On Thu, Jan 03, 2008 at 07:32:45PM -0800, David Miller wrote:
> 
> Nick, I think the following changeset:
> 
>     commit fa4f0774d7c6cccb4d1fda76b91dd8eddcb2dd6a
> 
>     [CASSINI]: dont touch page_count
>     
>     Remove page refcount manipulations from cassini driver by using
>     another field in struct page. Needed for lockless pagecache.
>     
>     Signed-off-by: Nick Piggin <npiggin@suse.de>
>     Signed-off-by: David S. Miller <davem@davemloft.net>
> 
> Broke the Cassini driver.
> 
> While it is true that, within the cassini driver, you converted
> the counter bumps and tests accurately, this changeset does not
> account for the page count bumps that are going to occur
> in other contexts when the SKBs being constructed are freed
> up (and thus the skb_frag_struct pages get liberated).

Dang :(

 
> Basically what these drivers do is allocate a page, give it
> to the network card, and the card decides how to chop up the
> page based upon the size of arriving packets.  Therefore we
> don't know ahead of time how many references to the page we
> will generate while attaching bits of the page to receive
> packet SKBs that get built.
> 
> As incoming packets are constructed by the card using chunks of these
> system pages, it indicates in the descriptor which parts of which
> pages were used.  We then use this to attach the page parts onto the
> SKB.  Once the SKB is constructed it is passed up to the networking,
> later on the SKB is freed and the page references are dropped by
> kfree_skbmem().
> 
> And it is these page reference counts that the Cassini driver needs to
> test to be correct, not the driver local ones we are now using.
> 
> I do something similar to what Cassini was doing in the NIU driver
> (drivers/net/niu.c).  I think we need to restore Cassini to something
> similar to what NIU is doing.
> 
> The only tricky bit is the page count checks, and frankly those can
> just be transformed into references to compount_head(page)->_count or
> similar.
> 
> Actually, page_count() does exactly that, it is implemented by
> checking atomic_read(&compound_head(page)->_count) and thus I
> think the best thing to do is revert your changes.
> 
> These pages are freshly allocated pages, not stuff in the page
> cache or similar, so I think this is safe and the way to move
> forward.
> 
> Also, these changes added lots of new atomics to the driver.
> It's already doing get_page() etc. as needed.
> 
> What do you think Nick?

Thanks for the detailed explanation as always, Dave. And I hope I didn't
waste too much of your time debugging this...

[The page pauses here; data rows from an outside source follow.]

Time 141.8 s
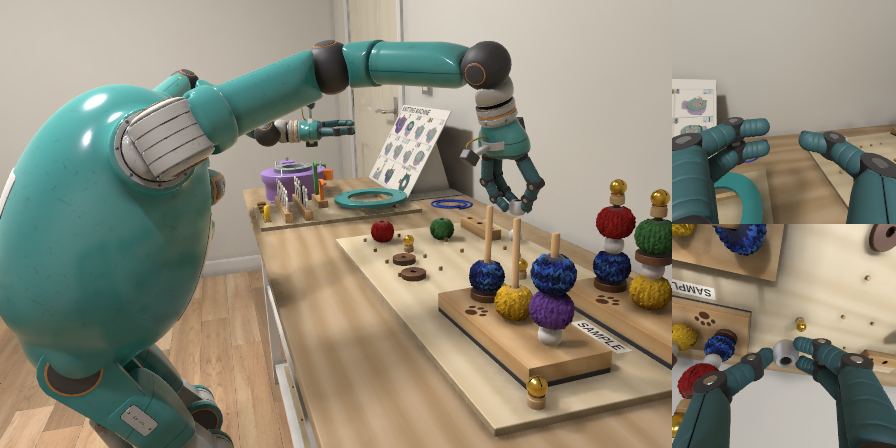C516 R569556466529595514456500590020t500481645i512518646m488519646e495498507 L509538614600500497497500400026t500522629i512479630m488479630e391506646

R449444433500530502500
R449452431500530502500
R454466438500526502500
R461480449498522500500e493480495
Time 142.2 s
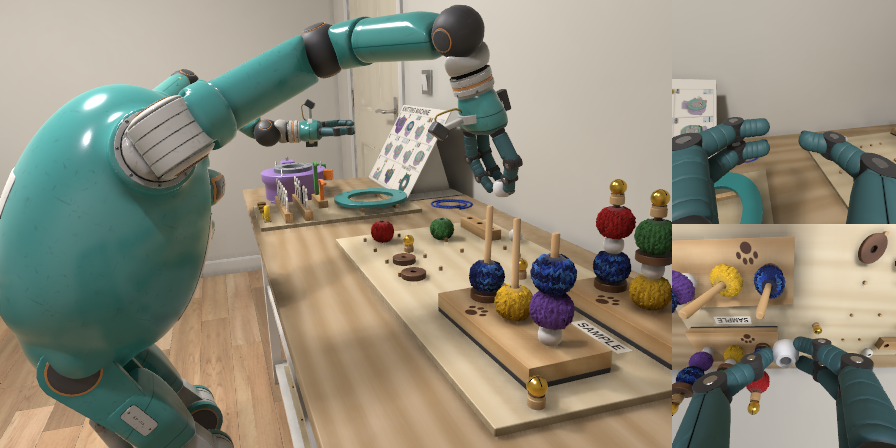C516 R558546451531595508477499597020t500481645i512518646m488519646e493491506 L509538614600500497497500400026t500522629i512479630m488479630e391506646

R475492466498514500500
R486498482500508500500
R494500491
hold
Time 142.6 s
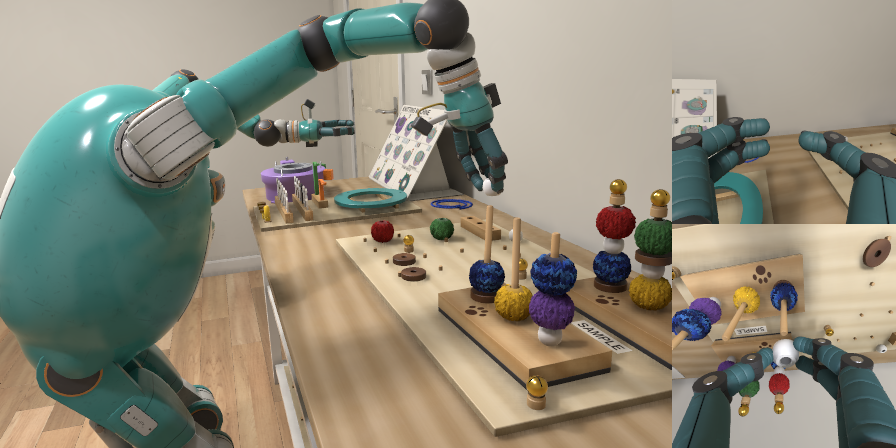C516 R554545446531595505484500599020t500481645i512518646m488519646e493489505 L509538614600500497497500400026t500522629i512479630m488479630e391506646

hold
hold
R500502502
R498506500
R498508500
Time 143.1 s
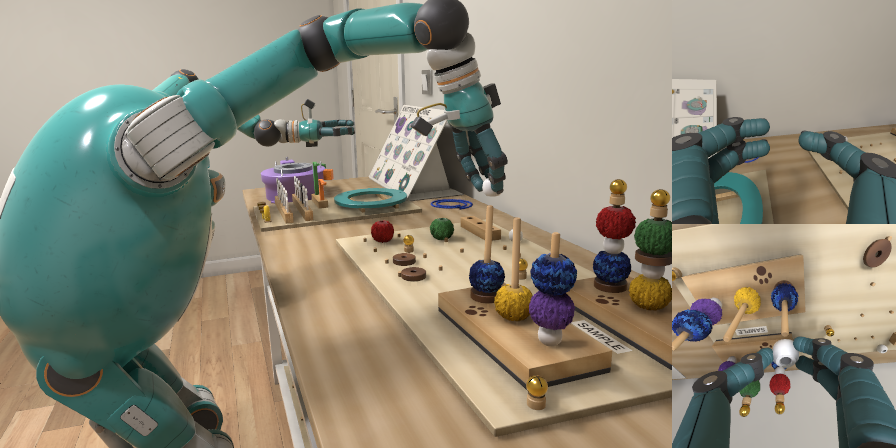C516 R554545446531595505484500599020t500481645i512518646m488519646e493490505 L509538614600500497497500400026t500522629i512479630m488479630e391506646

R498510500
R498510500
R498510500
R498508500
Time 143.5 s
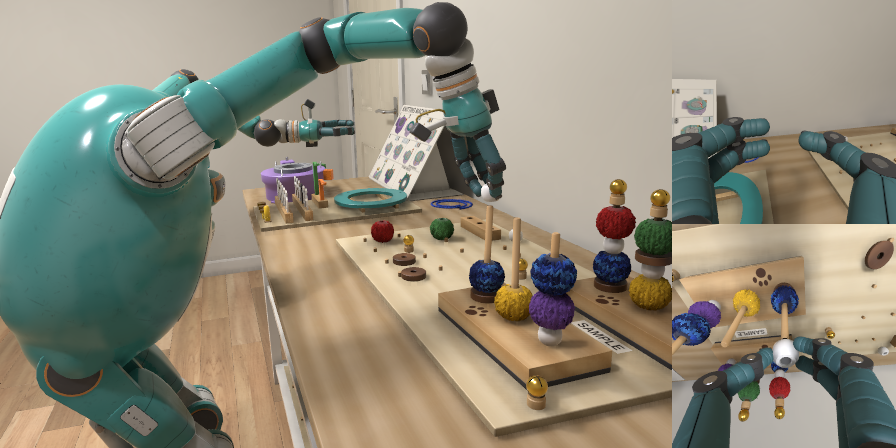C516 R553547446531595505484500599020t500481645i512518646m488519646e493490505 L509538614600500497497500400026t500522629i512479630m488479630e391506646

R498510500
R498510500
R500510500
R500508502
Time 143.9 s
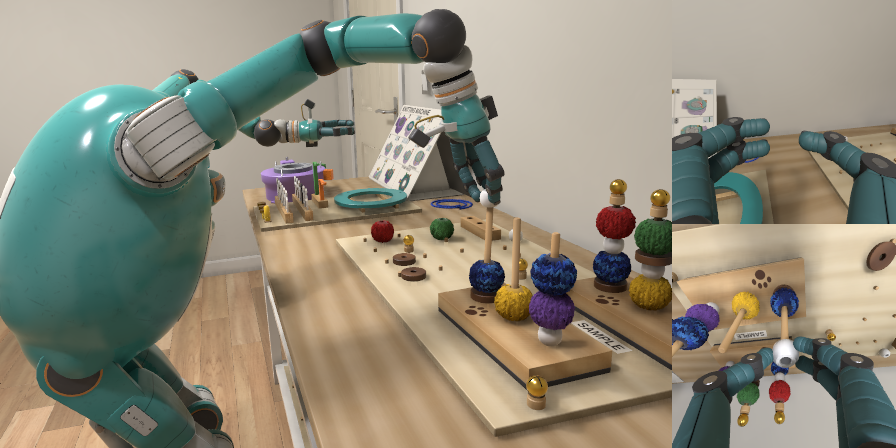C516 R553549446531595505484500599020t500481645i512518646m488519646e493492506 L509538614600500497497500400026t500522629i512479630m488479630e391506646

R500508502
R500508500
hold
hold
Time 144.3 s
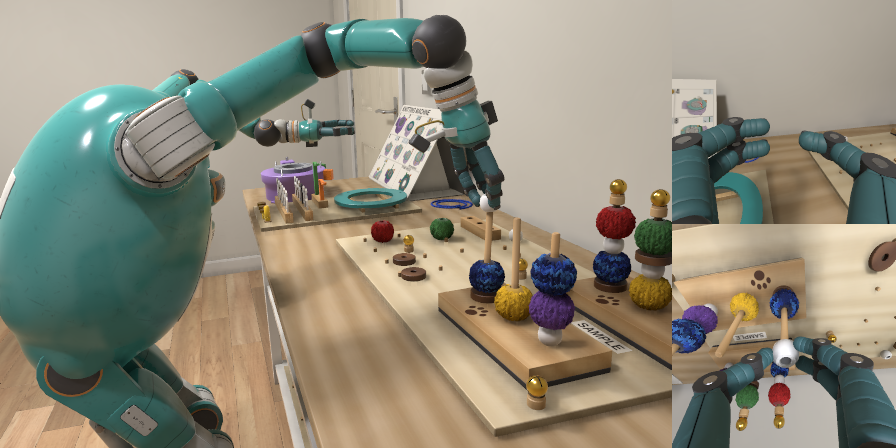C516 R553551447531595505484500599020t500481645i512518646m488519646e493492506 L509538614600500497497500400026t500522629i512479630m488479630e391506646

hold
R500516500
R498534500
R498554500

It is a regression so clearly needs to be reverted. It would actually break
with the lockless pagecache, however the lockless pagecache is not merged
anyway, so reverting is a no-brainer at this point. 

Just for interest, the lockless pagecache actually makes page->_count unstable
for all pages that _have ever_ been pagecache pages (since the last quiescent
rcu state, anyway). Basically, it looks up and takes a ref on the struct page
without ever having a prior pin or reference on that page. It can do this
because it knows the struct page won't actually get freed. After taking the
ref, it rechecks that it has got the right page...

Anyway, that's the short story but probably gives you an idea of why it
hasn't been merged yet ;) I could avoid that whole hassle by rcu freeing
pagecache pages, but that would add other overheads.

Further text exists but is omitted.